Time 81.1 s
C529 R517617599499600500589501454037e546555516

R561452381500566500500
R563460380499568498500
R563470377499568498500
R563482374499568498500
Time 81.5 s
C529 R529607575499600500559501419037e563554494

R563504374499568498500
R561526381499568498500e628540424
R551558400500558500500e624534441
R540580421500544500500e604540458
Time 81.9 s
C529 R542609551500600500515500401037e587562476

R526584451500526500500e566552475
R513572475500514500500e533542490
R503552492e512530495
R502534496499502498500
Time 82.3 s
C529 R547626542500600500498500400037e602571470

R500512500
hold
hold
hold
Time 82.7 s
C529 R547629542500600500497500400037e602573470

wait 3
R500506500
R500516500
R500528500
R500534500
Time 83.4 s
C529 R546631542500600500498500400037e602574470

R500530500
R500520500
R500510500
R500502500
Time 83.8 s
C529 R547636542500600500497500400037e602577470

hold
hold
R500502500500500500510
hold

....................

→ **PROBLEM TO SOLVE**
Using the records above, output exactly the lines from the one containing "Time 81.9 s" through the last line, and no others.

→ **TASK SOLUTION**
Time 81.9 s
C529 R542609551500600500515500401037e587562476

R526584451500526500500e566552475
R513572475500514500500e533542490
R503552492e512530495
R502534496499502498500
Time 82.3 s
C529 R547626542500600500498500400037e602571470

R500512500
hold
hold
hold
Time 82.7 s
C529 R547629542500600500497500400037e602573470

wait 3
R500506500
R500516500
R500528500
R500534500
Time 83.4 s
C529 R546631542500600500498500400037e602574470

R500530500
R500520500
R500510500
R500502500
Time 83.8 s
C529 R547636542500600500497500400037e602577470

hold
hold
R500502500500500500510
hold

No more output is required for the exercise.